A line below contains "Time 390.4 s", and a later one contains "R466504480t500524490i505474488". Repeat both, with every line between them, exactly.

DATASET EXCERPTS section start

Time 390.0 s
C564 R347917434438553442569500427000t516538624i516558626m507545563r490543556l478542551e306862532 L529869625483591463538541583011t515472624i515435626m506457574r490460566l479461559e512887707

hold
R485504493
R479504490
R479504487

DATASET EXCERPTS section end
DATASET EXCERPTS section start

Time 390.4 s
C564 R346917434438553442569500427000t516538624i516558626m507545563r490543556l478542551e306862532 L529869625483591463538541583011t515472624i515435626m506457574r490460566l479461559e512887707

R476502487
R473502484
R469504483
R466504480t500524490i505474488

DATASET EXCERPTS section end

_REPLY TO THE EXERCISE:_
Time 390.4 s
C564 R346917434438553442569500427000t516538624i516558626m507545563r490543556l478542551e306862532 L529869625483591463538541583011t515472624i515435626m506457574r490460566l479461559e512887707

R476502487
R473502484
R469504483
R466504480t500524490i505474488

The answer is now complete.